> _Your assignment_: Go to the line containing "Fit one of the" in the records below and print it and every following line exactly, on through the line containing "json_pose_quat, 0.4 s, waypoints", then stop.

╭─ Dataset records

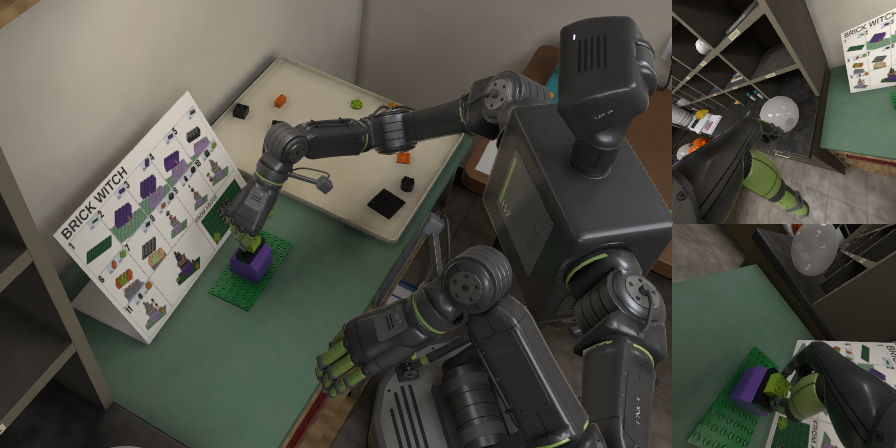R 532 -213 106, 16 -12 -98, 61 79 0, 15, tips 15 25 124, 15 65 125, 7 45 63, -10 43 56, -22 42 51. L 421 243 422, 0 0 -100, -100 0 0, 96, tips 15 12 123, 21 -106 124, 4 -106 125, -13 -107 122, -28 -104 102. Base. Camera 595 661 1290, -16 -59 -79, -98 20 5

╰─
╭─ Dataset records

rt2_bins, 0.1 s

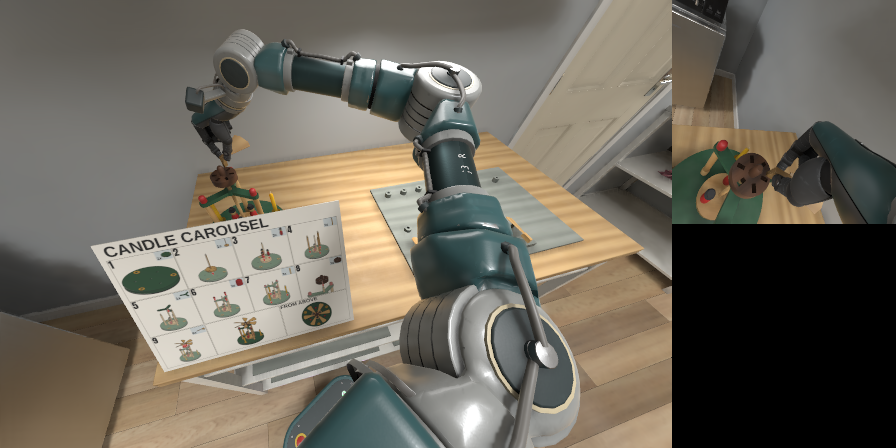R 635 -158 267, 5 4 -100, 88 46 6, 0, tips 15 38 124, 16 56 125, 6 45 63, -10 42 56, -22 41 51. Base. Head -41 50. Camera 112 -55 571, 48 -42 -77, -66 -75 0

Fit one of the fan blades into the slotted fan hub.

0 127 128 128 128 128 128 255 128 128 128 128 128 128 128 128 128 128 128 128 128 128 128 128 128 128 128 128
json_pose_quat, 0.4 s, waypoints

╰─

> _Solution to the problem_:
Fit one of the fan blades into the slotted fan hub.

0 127 128 128 128 128 128 255 128 128 128 128 128 128 128 128 128 128 128 128 128 128 128 128 128 128 128 128
json_pose_quat, 0.4 s, waypoints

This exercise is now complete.